Day number one. Thirteen hours pass between when you wake up and when you stop working. You stand under a cold shower for a minute. And then you climb into your bunk, which tips back and forth a little bit, and wait for tomorrow to get here.
Writing in a rare place of refuge...the emergency gear room.



In the Ship Yard

Day by day, things are getting better on the boat.  I'm getting to do more interesting tasks, basic but gratifying, mostly outside. I've been working alongside our Bosun, a boy with a face so sunburned it makes his blue eyes and the whites around them blaze. Everyone just calls him Bosun, or Bous. He can do everything. Whatever needs to be done will be done if he's around. Whenever I work with him I pretend I'm his apprentice. I trail him like a baby duck, doing exactly what he says, needing extremely clear direction for even the simplest things.
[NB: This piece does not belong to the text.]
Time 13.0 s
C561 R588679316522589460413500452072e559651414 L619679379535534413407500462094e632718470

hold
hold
I try and be helpful and initiate, but the one time I hammered something without checking first, and I hammered with gusto and confidence- look at me, problem-solving! She doesn't need direction, she's a natural!- It turns out I should have been screwing it, not pounding it, and the resulting bent piece needed about two hours of fixing.
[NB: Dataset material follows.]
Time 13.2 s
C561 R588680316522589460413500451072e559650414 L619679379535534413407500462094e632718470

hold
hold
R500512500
As of yet, it has not been traced back to me. 
We built an extendable dock to put off of the fan taie. It took two full eleven hour days. He showed me really quickly how to tie a Bowlan and I got it right the first time. I actually tied a big thing onto another big thing. When he kneeled down to re-tie it, assuming I'd done it wrong, he was totally surprised. "Holy shee-it!" He said. "It's a Bowlan! First time I've ever seen anyone get that right the first time." Then he stepped onto the dock and lit a cigarette. 
I was holding a nut in place while he tightened down the screw on the railings of our new dock. It was mid day, sweltering hot. We'd been working since 7:30 in the morning. "What are you smiling like that for?" He asked.
I looked down at the wrench in my hand. "Because. This is the first time I've ever used tools."

The day I got back from my grandmother's funeral, after three days away, one of the other guides quit. Out of nowhere. Said he didn't want to do the long days anymore, he was ready to retire. Now there are just three of us. The strange thing was, he had been happy and hardworking and enthusiastic those first few weeks, when I was struggling, and half awake, and telling my boss I couldn't do it, I thought I had to quit. But it was the other guy who left. He's in Hawaii now. And it looks like I'm staying on, for a whole summer of bowlans and tools and other things I couldn't do before.